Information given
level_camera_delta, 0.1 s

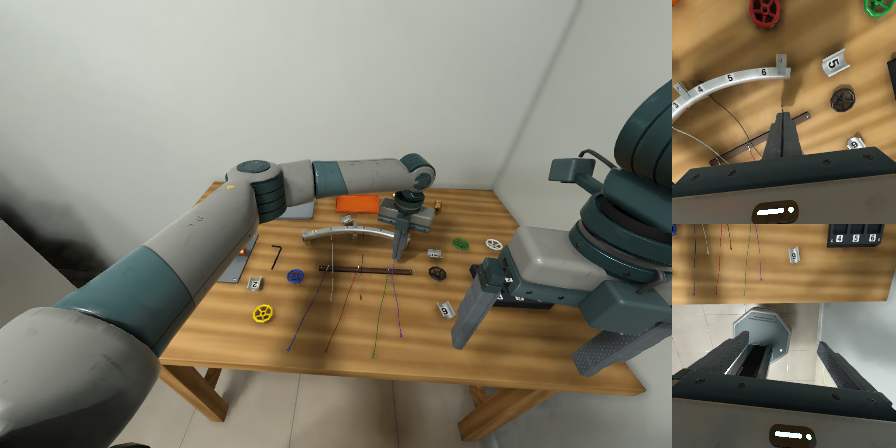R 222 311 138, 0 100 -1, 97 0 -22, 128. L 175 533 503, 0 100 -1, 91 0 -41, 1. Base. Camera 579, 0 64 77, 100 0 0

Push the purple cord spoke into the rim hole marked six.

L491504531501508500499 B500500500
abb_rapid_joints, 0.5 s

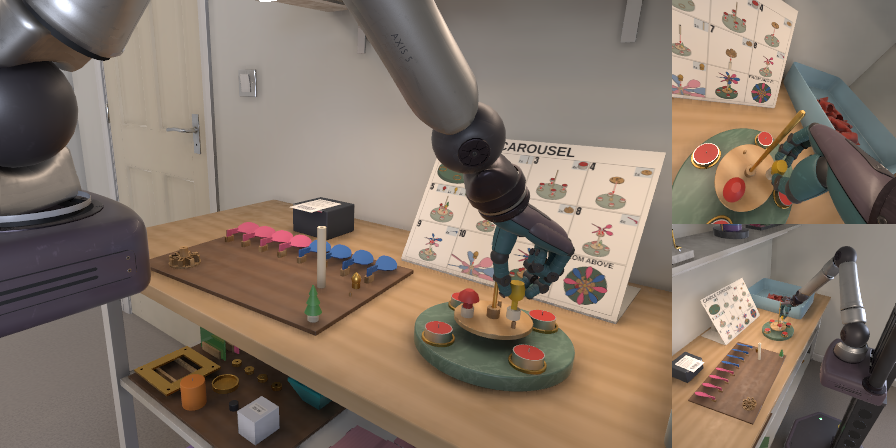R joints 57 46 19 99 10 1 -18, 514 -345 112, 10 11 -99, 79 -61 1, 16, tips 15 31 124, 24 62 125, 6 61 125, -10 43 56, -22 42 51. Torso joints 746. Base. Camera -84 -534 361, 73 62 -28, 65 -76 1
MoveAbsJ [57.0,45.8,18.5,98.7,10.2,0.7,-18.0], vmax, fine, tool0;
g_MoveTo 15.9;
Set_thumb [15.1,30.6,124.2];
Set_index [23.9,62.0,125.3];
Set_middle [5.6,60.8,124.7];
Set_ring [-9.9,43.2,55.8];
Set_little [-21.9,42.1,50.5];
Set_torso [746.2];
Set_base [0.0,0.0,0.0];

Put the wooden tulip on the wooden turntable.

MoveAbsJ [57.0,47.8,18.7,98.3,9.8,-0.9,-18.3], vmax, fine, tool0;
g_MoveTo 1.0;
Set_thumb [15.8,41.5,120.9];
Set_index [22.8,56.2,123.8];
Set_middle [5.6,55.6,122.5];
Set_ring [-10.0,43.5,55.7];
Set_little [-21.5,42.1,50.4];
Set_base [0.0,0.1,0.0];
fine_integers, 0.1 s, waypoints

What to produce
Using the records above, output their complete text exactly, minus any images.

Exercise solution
level_camera_delta, 0.1 s

R 222 311 138, 0 100 -1, 97 0 -22, 128. L 175 533 503, 0 100 -1, 91 0 -41, 1. Base. Camera 579, 0 64 77, 100 0 0

Push the purple cord spoke into the rim hole marked six.

L491504531501508500499 B500500500
abb_rapid_joints, 0.5 s

R joints 57 46 19 99 10 1 -18, 514 -345 112, 10 11 -99, 79 -61 1, 16, tips 15 31 124, 24 62 125, 6 61 125, -10 43 56, -22 42 51. Torso joints 746. Base. Camera -84 -534 361, 73 62 -28, 65 -76 1
MoveAbsJ [57.0,45.8,18.5,98.7,10.2,0.7,-18.0], vmax, fine, tool0;
g_MoveTo 15.9;
Set_thumb [15.1,30.6,124.2];
Set_index [23.9,62.0,125.3];
Set_middle [5.6,60.8,124.7];
Set_ring [-9.9,43.2,55.8];
Set_little [-21.9,42.1,50.5];
Set_torso [746.2];
Set_base [0.0,0.0,0.0];

Put the wooden tulip on the wooden turntable.

MoveAbsJ [57.0,47.8,18.7,98.3,9.8,-0.9,-18.3], vmax, fine, tool0;
g_MoveTo 1.0;
Set_thumb [15.8,41.5,120.9];
Set_index [22.8,56.2,123.8];
Set_middle [5.6,55.6,122.5];
Set_ring [-10.0,43.5,55.7];
Set_little [-21.5,42.1,50.4];
Set_base [0.0,0.1,0.0];
fine_integers, 0.1 s, waypoints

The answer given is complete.